Osteoclasts are bone resorbing cells acting as key mediators of bone disorders. Upon adhesion to bone, osteoclasts polarize and reorganize their cytoskeleton to generate a ring-like F-actin-rich structure, the sealing zone, wherein the osteoclast's resorptive organelle, the ruffled border, is formed. The dynamic self-organization of actin-rich adhesive structures, the podosomes, from clusters to belts is crucial for osteoclast-mediated bone degradation. Mice lacking the protein SWAP-70 display an osteopetrotic phenotype due to defective bone resorption caused by impaired actin ring formation in Swap-70-/- osteoclasts. To further elucidate the mechanisms underlying this defect, we investigated the specific function of SWAP-70 in the organization and dynamics of podosomes. These detailed studies show that the transition from podosome clusters to rings is impaired in Swap-70-/- osteoclasts. Live cell imaging of dynamic F-actin turnover and SWAP-70 localization during podosome patterning indicate that SWAP-70 is dispensable for cluster formation but plays a key role in F-actin ring generation. Our data provide insights in the role of SWAP-70's F-actin binding domain and pleckstrin homology (PH) domain in the proper localization of SWAP-70 and formation of a peripheral podosome belt, respectively. Ex vivo bone analyses revealed that SWAP-70-deficient osteoclasts exhibit defective ruffled border formation and V-ATPase expression. Our findings suggest an important role of membrane binding of SWAP-70 for the regulation of actin dynamics, which is essential for podosome patterning, and thus for the resorptive activity of osteoclasts.

Regulation of bone mass and osteoclast function depend on the F-actin modulator SWAP-70.

Bone remodeling involves tightly regulated bone-resorbing osteoclasts and bone-forming osteoblasts. Determining osteoclast function is central to understanding bone diseases such as osteoporosis and osteopetrosis. Here, we report a novel function of the F-actin binding and regulatory protein SWAP-70 in osteoclast biology. F-actin ring formation, cell morphology, and bone resorption are impaired in Swap-70(-/-) osteoclasts, whereas the expression of osteoclast differentiation markers induced in vitro by macrophage colony-stimulating factor (M-CSF) and receptor activator of NF-κB ligand (RANKL) remains unaffected. Swap-70(-/-) mice develop osteopetrosis with increased bone mass, abnormally dense bone, and impaired osteoclast function.
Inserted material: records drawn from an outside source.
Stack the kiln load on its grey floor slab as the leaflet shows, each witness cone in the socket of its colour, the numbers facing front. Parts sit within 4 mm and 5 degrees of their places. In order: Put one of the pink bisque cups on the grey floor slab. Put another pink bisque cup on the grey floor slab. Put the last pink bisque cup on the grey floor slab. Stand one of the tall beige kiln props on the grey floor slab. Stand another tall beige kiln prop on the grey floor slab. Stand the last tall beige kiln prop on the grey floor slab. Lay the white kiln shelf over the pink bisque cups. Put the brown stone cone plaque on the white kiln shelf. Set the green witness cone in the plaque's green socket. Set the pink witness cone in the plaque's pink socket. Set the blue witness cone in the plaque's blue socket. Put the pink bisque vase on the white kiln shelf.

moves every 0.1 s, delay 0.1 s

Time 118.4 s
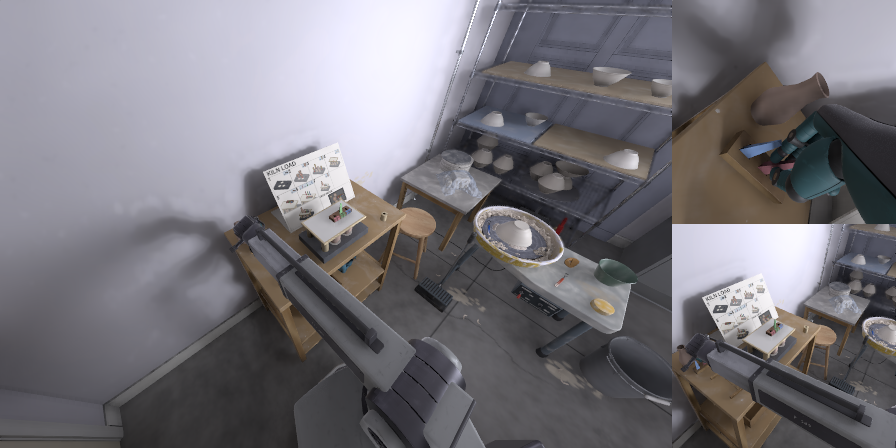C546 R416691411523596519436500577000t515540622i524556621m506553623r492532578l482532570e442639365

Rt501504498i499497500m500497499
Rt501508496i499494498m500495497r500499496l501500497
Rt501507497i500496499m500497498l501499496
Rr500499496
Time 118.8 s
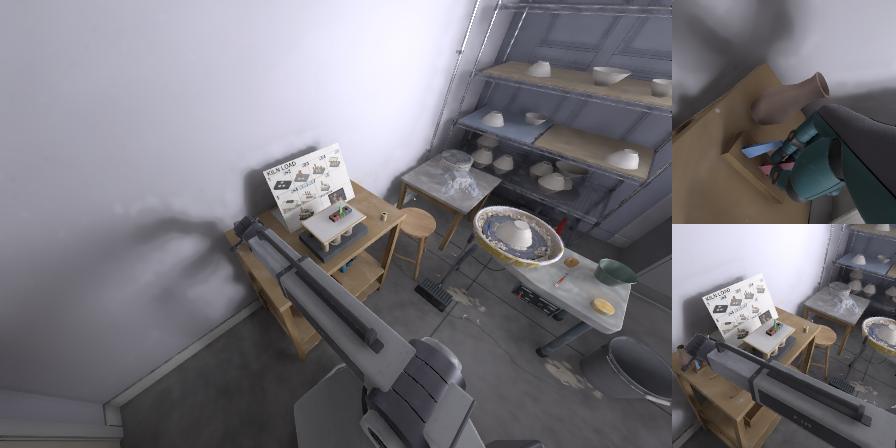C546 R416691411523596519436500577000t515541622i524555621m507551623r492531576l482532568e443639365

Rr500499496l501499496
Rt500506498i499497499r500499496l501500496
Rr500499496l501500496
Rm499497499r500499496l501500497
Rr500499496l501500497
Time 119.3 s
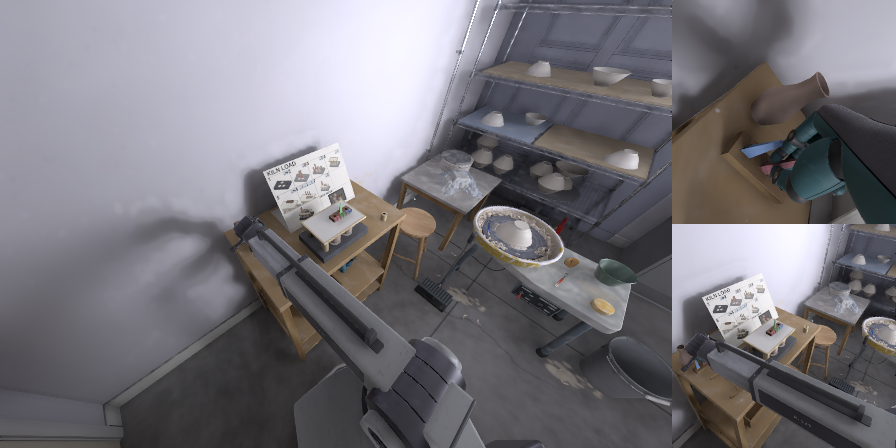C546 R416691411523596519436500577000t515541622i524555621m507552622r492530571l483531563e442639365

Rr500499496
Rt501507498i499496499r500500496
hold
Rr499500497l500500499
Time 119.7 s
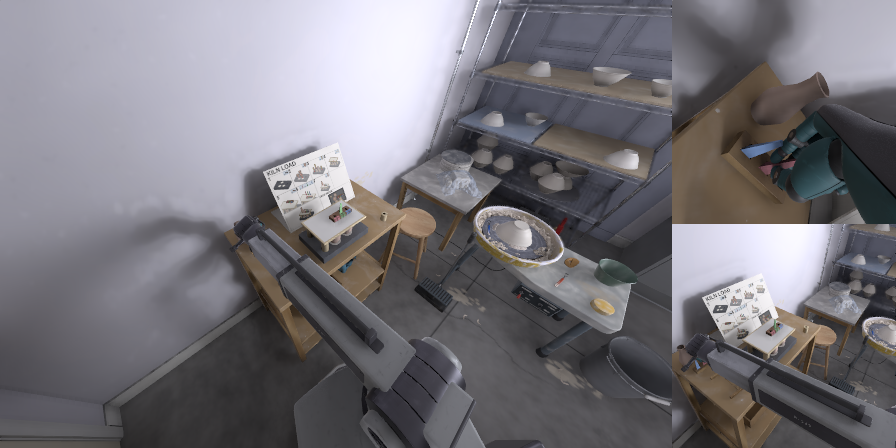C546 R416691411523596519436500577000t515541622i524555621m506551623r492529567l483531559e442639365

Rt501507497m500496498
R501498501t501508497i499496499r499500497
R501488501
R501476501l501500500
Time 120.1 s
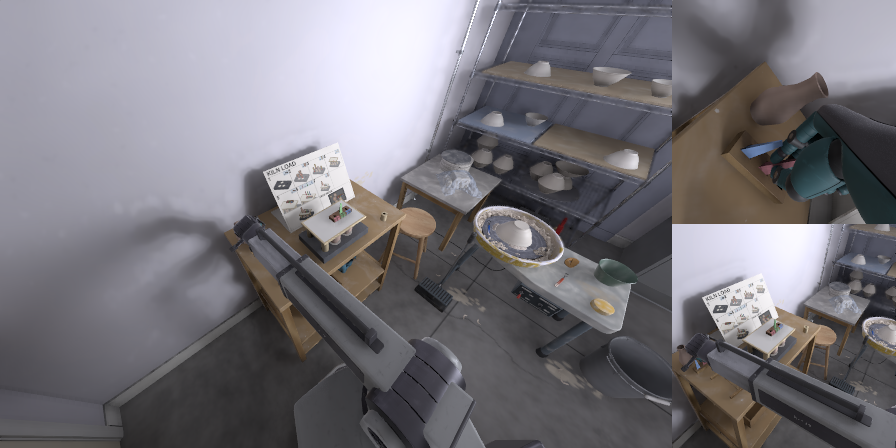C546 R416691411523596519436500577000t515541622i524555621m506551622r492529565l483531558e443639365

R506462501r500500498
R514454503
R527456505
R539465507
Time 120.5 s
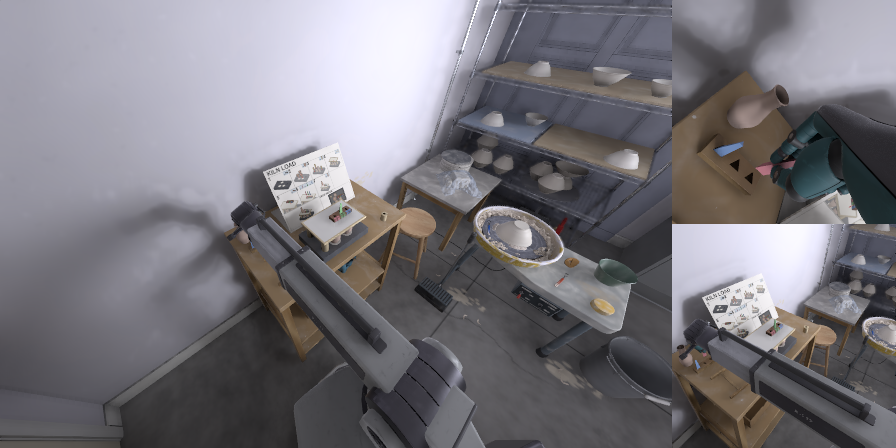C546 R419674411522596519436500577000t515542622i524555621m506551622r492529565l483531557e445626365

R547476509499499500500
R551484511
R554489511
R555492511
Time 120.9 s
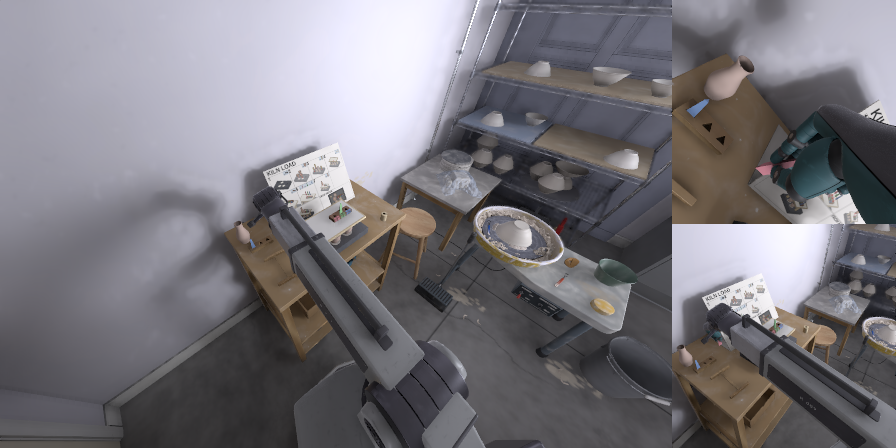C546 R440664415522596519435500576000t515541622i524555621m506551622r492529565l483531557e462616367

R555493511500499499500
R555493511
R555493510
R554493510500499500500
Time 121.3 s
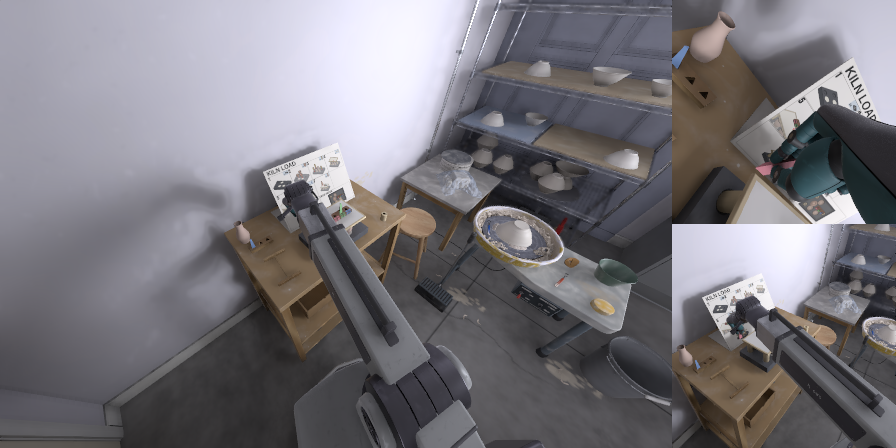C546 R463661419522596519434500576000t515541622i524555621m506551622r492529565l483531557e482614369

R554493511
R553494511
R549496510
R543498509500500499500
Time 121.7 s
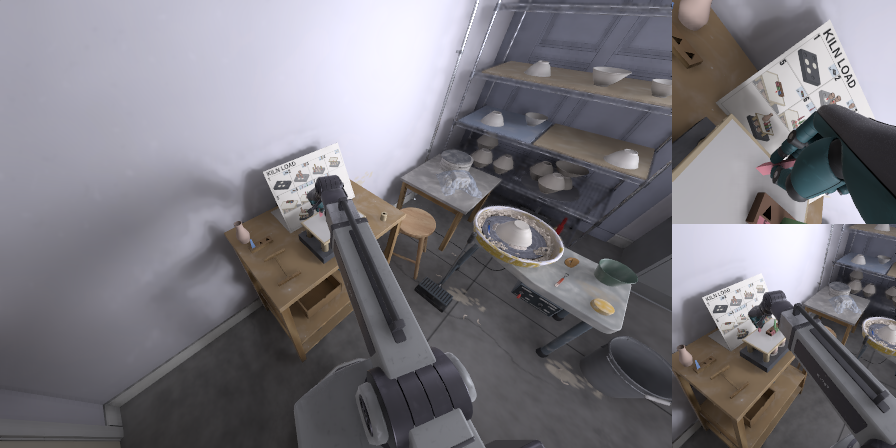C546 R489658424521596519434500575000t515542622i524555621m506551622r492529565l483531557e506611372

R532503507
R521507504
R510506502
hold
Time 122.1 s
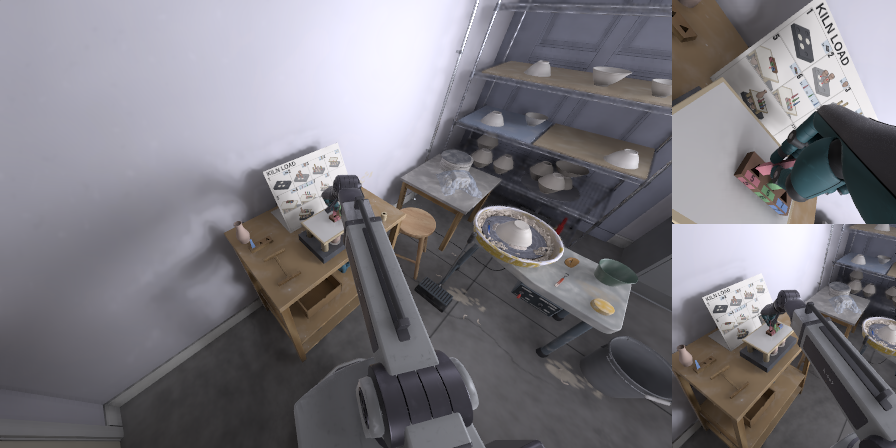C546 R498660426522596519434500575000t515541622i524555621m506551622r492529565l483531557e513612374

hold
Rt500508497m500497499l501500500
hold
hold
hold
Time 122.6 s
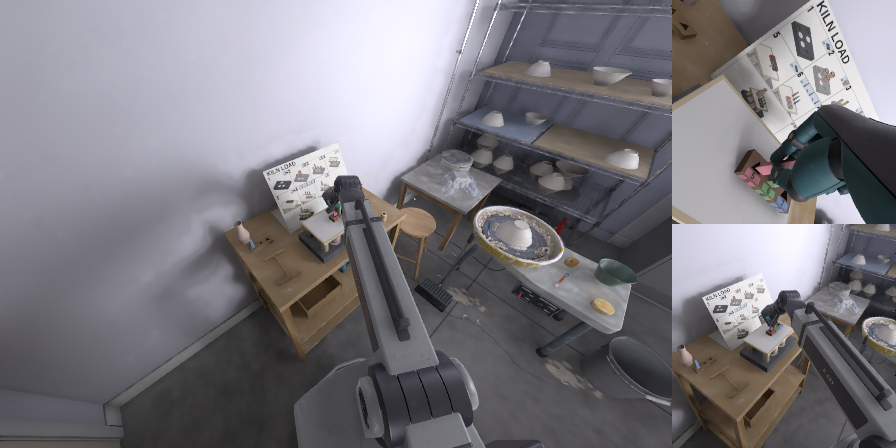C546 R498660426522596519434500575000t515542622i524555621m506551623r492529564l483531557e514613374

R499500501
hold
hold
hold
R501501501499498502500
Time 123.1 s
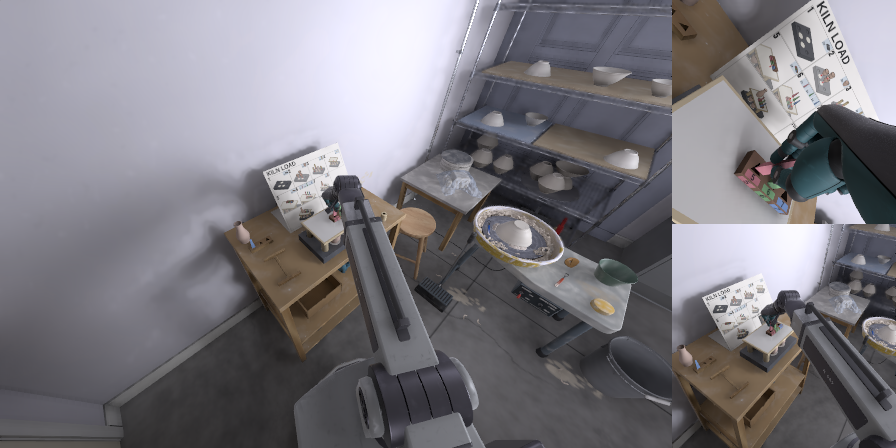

Ectopic expression of SWAP-70 in Swap-70(-/-) osteoclasts in vitro rescues their deficiencies in bone resorption and F-actin ring formation. Rescue requires a functional pleckstrin homology (PH) domain, known to support membrane localization of SWAP-70, and the F-actin binding domain. Transplantation of SWAP-70-proficient bone marrow into Swap-70(-/-) mice restores osteoclast resorption capacity in vivo. The identification of the role of SWAP-70 in promoting osteoclast function through modulating membrane-proximal F-actin rearrangements reveals a new pathway to control osteoclasts and bone homeostasis.